Wars and regional conflicts are rarely the result of one driving factor but rather a series of inter-related, complex issues arising, often in a disarrayed manner, that traditional investment models find difficult to predict. With the causes and consequences so tricky to identify, insurers, pension plans and other asset owners need to factor sustainability risks into investment risk models on the same level as economic and business perils, to not just hedge the downside but provide exposure to emerging upside to. Adding an additional ‘S’ into ‘ESG’ will ensure Sustainability is given the prominence it needs.

The war and conflict in Syria has been a depressing story of population displacement, leading hundreds of thousands to flee their homes in the search of safe harbour. Coverage of the civil war has largely focussed on the desire for political change, religious matters and if the war is a new proxy conflict between Russia and the West. Little has been said about water scarcity.

A savvy portfolio manager would have learnt a lot should he or she been exploring the issue of drought in the Middle East in the late part of 21 century’s first decade.
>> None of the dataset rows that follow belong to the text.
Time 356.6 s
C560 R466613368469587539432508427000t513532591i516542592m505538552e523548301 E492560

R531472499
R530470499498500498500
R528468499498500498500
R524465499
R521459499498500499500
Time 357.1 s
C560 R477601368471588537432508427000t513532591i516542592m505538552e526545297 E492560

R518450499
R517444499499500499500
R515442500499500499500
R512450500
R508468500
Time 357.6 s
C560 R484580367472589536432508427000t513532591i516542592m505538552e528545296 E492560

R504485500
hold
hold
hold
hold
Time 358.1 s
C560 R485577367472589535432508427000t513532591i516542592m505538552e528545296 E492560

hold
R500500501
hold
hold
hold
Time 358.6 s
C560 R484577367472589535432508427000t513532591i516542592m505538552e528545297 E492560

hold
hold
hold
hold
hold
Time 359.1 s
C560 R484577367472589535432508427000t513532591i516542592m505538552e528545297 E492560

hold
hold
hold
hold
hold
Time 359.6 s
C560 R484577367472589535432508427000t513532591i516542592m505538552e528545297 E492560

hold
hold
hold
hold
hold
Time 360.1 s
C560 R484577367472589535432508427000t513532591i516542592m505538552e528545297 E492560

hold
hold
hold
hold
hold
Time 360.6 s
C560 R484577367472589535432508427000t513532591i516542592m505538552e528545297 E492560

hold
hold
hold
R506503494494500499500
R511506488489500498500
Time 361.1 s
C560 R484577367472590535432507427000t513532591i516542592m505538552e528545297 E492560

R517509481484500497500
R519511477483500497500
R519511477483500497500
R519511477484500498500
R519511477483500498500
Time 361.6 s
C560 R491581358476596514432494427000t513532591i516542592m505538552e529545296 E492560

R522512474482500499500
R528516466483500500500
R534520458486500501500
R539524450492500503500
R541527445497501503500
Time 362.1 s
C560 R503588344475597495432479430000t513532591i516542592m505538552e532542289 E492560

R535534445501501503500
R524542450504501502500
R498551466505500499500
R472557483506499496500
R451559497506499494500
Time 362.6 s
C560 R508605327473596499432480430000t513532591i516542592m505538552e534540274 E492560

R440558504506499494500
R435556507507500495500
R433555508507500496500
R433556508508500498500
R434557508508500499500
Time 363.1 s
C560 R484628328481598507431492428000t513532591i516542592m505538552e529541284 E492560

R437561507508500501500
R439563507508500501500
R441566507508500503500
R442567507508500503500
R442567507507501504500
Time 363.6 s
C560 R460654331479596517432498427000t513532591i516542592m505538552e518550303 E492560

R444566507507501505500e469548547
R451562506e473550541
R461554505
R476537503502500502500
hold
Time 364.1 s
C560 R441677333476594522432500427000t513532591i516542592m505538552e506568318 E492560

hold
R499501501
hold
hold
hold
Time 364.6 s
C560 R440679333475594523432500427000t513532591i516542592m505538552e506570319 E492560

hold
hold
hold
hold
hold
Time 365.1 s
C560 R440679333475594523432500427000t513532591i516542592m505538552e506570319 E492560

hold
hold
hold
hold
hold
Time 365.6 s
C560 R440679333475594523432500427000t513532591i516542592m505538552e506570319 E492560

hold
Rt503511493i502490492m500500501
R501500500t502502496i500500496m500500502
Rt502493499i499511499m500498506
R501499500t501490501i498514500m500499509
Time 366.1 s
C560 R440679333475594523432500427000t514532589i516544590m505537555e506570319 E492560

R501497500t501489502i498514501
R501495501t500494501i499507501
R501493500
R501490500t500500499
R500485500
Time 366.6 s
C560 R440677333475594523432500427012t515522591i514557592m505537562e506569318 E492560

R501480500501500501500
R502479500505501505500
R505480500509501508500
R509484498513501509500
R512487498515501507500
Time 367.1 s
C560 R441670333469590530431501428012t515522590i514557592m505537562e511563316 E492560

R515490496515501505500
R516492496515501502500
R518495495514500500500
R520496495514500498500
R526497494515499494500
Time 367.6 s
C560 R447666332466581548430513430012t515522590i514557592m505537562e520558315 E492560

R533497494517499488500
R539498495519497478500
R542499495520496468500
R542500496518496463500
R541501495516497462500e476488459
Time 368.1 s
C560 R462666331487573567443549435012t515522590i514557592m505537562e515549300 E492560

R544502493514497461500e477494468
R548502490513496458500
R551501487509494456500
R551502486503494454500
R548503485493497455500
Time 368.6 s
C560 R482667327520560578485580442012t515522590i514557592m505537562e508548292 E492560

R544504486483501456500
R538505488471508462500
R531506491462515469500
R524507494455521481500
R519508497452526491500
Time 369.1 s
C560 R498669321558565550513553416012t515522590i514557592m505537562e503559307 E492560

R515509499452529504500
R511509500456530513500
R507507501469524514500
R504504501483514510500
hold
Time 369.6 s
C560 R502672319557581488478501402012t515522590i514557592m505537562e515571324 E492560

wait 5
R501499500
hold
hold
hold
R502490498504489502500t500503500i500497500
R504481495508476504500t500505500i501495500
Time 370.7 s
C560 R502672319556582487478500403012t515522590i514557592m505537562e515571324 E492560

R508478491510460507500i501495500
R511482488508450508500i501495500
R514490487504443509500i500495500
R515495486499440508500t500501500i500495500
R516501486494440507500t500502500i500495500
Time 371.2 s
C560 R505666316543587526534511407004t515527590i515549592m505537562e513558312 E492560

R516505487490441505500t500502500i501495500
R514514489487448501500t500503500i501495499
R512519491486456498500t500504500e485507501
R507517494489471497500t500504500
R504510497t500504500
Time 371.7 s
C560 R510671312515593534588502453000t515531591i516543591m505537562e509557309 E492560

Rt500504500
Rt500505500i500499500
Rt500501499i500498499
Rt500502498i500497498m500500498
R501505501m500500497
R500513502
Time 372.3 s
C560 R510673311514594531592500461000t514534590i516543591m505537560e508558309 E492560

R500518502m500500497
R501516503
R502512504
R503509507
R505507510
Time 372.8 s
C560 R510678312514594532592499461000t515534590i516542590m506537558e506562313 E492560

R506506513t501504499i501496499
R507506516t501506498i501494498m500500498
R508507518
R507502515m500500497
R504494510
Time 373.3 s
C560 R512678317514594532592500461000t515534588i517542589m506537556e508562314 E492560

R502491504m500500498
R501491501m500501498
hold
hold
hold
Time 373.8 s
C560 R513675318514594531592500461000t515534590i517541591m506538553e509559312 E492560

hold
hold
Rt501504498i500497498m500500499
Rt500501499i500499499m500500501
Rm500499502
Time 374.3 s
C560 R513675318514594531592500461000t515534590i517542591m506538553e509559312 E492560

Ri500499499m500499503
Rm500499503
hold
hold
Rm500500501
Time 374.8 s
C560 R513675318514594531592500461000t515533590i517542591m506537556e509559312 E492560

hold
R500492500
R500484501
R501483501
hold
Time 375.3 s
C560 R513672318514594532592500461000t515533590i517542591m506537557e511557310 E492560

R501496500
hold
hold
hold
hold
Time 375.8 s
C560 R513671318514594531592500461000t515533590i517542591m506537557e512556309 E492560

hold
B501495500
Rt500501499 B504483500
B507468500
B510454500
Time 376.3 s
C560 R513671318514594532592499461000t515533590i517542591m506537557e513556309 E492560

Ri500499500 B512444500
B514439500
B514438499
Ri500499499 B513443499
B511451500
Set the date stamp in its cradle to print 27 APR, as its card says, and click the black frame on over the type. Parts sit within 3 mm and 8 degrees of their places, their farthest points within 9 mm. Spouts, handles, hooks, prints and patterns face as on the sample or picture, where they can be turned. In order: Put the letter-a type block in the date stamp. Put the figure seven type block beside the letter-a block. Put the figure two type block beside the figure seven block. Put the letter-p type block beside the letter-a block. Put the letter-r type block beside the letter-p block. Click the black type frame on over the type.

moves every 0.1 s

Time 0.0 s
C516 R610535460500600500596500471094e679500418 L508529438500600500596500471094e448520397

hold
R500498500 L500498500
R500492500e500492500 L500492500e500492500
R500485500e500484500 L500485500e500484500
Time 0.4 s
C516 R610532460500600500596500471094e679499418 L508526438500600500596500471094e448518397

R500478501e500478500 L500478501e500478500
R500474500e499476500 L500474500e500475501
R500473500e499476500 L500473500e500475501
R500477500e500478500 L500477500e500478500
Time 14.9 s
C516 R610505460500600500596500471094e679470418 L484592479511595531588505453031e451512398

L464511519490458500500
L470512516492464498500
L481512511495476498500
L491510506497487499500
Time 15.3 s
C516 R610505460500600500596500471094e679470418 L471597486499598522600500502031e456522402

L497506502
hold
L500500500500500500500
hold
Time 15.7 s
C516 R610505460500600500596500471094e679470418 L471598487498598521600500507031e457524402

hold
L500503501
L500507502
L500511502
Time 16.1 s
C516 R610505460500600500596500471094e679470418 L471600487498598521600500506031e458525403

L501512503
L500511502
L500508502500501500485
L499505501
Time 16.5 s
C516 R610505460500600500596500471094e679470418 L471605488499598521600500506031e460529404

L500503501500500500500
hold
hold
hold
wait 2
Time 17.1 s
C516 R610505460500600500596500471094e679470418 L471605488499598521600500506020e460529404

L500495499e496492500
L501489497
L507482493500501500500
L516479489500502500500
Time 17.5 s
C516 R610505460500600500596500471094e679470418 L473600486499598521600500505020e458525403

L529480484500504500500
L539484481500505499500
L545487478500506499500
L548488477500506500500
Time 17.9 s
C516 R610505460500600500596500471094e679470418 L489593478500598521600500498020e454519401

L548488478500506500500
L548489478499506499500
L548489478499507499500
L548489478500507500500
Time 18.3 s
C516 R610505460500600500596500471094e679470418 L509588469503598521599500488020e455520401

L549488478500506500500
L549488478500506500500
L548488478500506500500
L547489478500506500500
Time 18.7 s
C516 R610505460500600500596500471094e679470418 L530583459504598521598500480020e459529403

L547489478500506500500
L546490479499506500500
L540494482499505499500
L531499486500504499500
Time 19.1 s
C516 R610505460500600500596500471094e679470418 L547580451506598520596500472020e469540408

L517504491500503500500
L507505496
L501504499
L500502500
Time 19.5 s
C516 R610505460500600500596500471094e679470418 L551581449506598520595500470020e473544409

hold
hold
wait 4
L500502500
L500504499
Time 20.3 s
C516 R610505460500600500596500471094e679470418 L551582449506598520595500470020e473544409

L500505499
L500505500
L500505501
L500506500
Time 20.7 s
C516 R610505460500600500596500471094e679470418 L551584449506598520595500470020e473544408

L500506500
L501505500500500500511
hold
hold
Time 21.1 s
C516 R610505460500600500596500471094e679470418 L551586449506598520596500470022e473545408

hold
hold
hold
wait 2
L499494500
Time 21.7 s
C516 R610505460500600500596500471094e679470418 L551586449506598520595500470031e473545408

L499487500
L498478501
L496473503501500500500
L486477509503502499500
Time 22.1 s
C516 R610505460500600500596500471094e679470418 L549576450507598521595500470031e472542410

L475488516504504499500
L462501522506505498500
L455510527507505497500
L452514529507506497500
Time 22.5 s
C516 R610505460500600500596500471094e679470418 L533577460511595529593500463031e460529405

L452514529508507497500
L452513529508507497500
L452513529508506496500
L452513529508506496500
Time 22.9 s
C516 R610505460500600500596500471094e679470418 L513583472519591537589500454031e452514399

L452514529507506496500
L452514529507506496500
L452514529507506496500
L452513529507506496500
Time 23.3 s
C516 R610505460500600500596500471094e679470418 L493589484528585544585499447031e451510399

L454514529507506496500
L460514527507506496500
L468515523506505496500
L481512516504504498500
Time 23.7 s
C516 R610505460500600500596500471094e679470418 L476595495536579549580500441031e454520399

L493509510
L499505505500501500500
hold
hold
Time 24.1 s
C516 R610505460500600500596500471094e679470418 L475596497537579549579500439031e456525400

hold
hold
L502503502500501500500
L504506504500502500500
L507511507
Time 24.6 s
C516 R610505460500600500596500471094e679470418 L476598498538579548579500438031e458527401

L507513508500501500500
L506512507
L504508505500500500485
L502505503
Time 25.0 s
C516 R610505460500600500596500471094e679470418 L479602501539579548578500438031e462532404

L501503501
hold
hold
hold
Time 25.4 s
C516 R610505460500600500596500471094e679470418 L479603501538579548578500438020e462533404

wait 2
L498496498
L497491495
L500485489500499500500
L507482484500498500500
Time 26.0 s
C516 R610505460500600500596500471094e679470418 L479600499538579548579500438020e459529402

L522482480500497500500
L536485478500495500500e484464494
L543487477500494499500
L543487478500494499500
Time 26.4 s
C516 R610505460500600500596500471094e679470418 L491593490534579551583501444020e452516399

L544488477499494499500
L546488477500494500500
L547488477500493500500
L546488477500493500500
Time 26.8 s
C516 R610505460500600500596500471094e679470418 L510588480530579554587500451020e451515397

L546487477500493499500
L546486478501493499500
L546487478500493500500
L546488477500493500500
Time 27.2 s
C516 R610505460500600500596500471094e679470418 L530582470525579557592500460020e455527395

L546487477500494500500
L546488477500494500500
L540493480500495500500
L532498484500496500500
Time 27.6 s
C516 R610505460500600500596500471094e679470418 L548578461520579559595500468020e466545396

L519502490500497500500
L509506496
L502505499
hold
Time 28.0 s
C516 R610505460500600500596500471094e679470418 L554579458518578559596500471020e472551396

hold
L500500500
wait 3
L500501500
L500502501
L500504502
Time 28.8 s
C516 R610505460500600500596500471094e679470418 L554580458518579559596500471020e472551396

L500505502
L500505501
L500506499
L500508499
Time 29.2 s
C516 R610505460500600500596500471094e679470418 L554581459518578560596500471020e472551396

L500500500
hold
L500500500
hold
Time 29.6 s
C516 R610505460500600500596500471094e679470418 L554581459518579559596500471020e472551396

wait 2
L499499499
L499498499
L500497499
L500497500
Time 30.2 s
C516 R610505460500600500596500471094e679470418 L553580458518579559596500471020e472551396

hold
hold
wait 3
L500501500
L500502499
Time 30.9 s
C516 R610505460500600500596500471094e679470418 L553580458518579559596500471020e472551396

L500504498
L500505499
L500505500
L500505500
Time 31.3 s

From 1950 to 2012, Syria’s population increased over 730%, leading to a decrease in the country’s total renewable water of 5500m3 per person, per year to under 760, a level categorised as ‘‘scarce’’.

This is not the first time that water has played a role in contributing to violent conflict in the MENA or Levant regions. In fact, the earliest recorded conflict over water in the region occurred over 4,500 years ago, when a dispute over access to irrigation water led Urlama, king of the city-state of Lagash in ancient Mesopotamia, to cut off water to deprive neighbouring Umma.

When competition for resources arise, the basic ‘fight or flight’ instinct becomes more obvious, but the anticipation of such events occurring is difficult to model unless they are directly being sought out or at least factored into an overall risk analysis.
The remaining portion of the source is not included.